Passing Multidimensional Arrays

Mon Dec 23 09:39:09 AEST 1985

> (First off, the original code fragment, while syntactically legal C,
> was most definitely semantically incorrect.)

(Small nit: the "original" fragment was both syntactically and
semantically legal (mainly because it didn't include an invocation of
"subr", and thus didn't have the type mismatch that was implied).  It
was, however, misleading because of this incompleteness, and
semantically illegal when completed.)

> In article <397 at codas.UUCP> mikel at codas.UUCP (Mikel Manitius) writes:
> >                             ... Then explain, if you don't mind, how
> >the compiler knows the dimensions of argv in the following construct:

> Easy.  Argv is  n o t  a 2-D array.  It is an array of pointers.

Exactly.

> [...] If anyone kept a copy of my 100+ line diatribe on arrays and
> pointers, and why people confuse them so, from a year ago, wouldst
> please mail a copy to me?  I'm afraid I didn't keep a copy, and
> if this line of discussion keeps up, I'm going to need it.	;-}
>       Joe Yao hadron!jsdy at seismo.{CSS.GOV,ARPA,UUCP}

Sadly, I didn't keep it.  But I'll take a stab at clarifying things in
your stead.  Let me preface this by saying that all of what I say here
and more is in "The C Programming Language" (K&R) and "A C Reference
Manual" (H&S).  *Please* read them.

In C, addresses can be subscripted and arrays can be indirected.  This
is often called "pointer-array equivalence", and is the root of this
confusion.  Nevertheless, it is not a complex concept.  It is a
*unification* of subscription and indirection (along with pointer
arithmetic).

It is based on the following equivalence, which defines subscripting in
terms of address calculation and indirection:

                e1[e2]   is-equivalent-to    *((e1)+(e2))
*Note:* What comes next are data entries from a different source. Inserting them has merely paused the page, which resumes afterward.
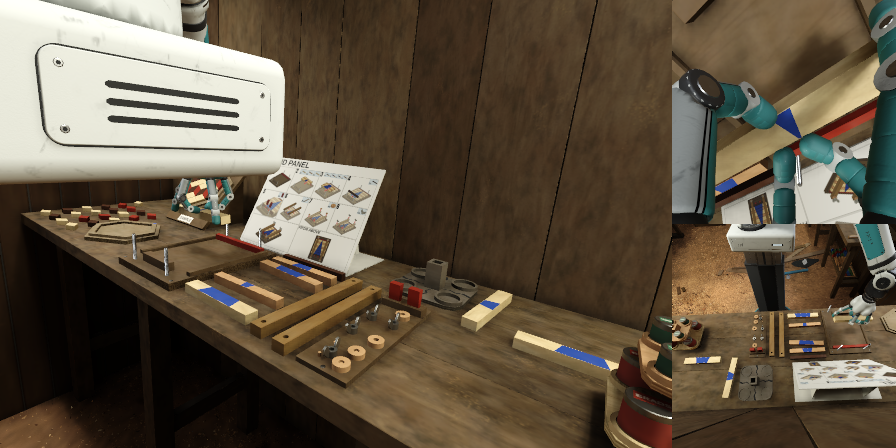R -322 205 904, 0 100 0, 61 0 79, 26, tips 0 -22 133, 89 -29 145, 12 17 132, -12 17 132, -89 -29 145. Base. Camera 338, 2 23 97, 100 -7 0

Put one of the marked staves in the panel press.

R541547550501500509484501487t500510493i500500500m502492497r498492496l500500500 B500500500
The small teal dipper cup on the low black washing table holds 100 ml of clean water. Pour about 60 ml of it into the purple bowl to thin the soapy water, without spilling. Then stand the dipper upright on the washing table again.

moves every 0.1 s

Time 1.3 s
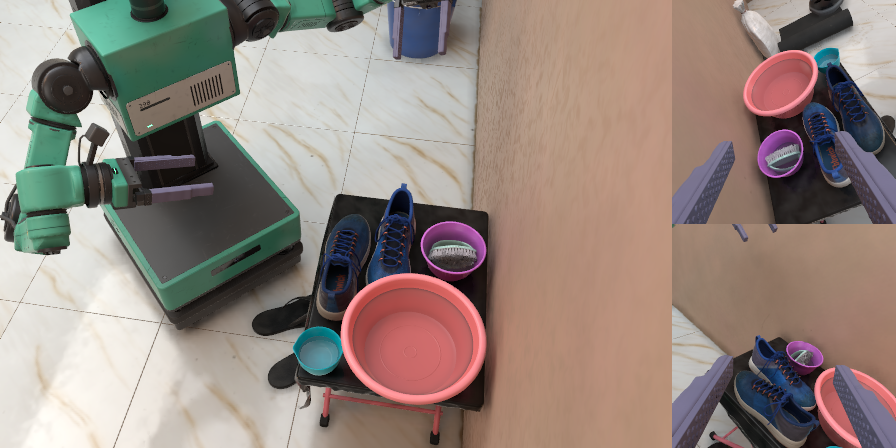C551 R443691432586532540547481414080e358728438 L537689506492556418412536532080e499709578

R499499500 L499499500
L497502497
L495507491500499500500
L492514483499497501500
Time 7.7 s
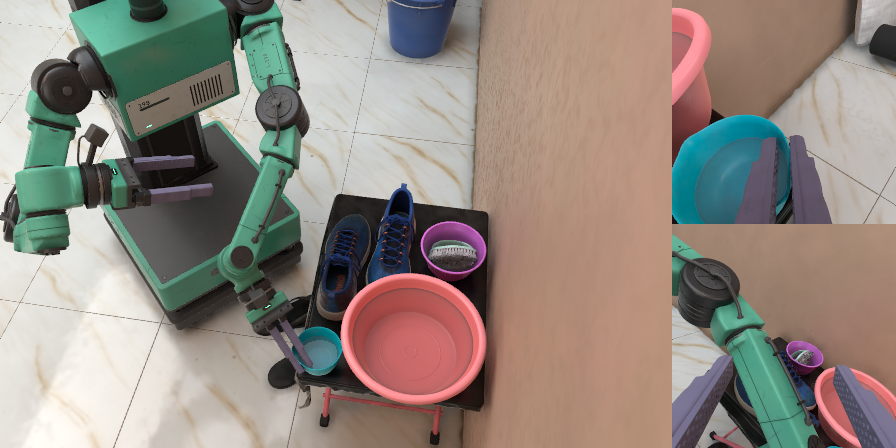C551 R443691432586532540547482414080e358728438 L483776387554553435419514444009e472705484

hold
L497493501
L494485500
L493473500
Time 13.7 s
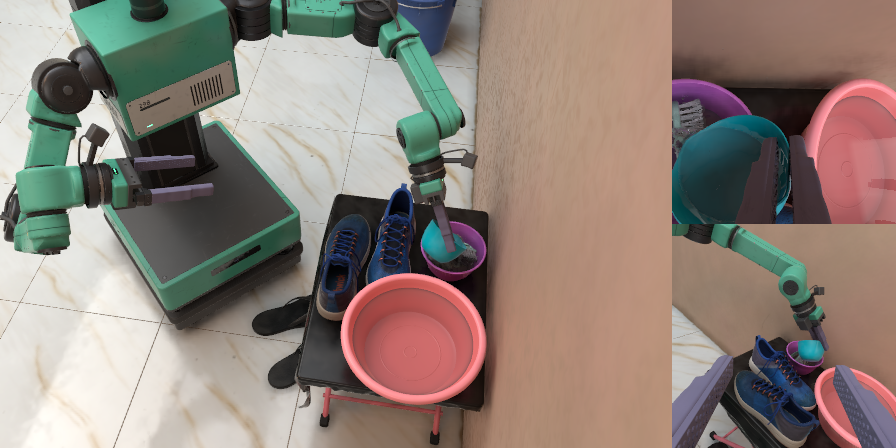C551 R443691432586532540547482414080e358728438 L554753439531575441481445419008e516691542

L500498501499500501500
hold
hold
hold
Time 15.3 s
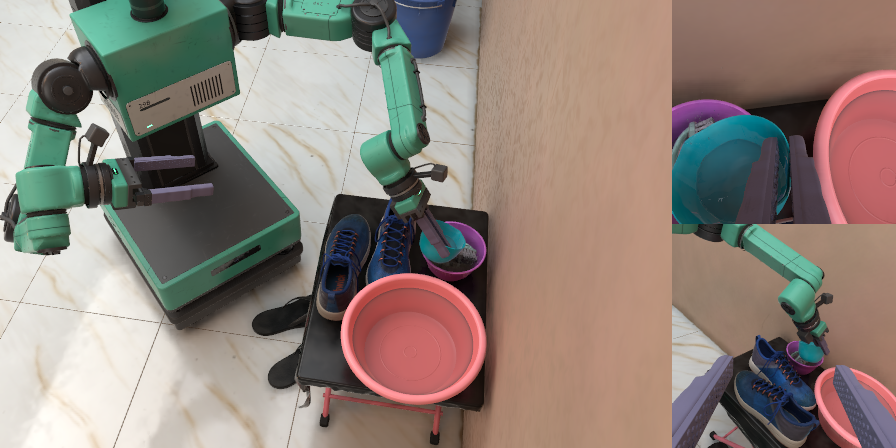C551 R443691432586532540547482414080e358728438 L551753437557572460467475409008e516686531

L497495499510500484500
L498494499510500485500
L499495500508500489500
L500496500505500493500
I'll take it for granted that you already know how address calculations
happen (the scaling of integers when added to addresses).  This leads to
the surprising result that integers can be subscripted (by addresses).

Note that e1 or e2 (but not both) in the above must be an address
expression.  This leads to the C-ism that array names are addresses (in
particular, they evaluate to the address of the first element in the
array (you know, the one with subscript "0")).

Thus, when you declare          int a[N];
you can use "a" like so:        a[M]
or like so                      *(a+M)
or even like so                 M[a]

and all of these are equivalent.

Now then, if you declare        int *p;
again, you can use "p" like     p[M]
or                              *(p+M)
or even                         M[p]

because "p" in this case evaluates to an address expression also.  The
crucial difference is that "a" is an "rvalue", while "p" is an "lvalue".
That is, "p" is a *variable*, and *contains* an address, while "a" is an
*expression* and *is* an address.

Thus when you declare (as is often done)

        void main(argc, argv) int argc; char *argv[]; { ... }

"argv" is *not* a two dimensional array, despite the fact that the
character pointed to by the first element of argv can be accessed by

                argv[0][0]

This expression is *exactly* equivalent to

                **argv

How can you tell what the declaration of argv above means?  Decompose
it.  First, fully parenthesize according to the rules in the manual:

                char *(argv[]);

Now, this means that argv is an array of pointers (first you subscript,
then you indirect).  Now subscripting and indirection are equivalent,
*but* *only* in *reference*, *not* in *declaration*.  Declaration of an
array allocates space for some elements.  Declaration of a pointer
allocates space for an *address* *only*.

Does all this make it clear?  If not, *read* *the* *manuals*.

[ Purists will note that I skipped over formal-actual differences,
  declaration of "two-dimensional" arrays, and other esoteric but
  often-encountered cases.  Ah well.... only so many hours in a day.]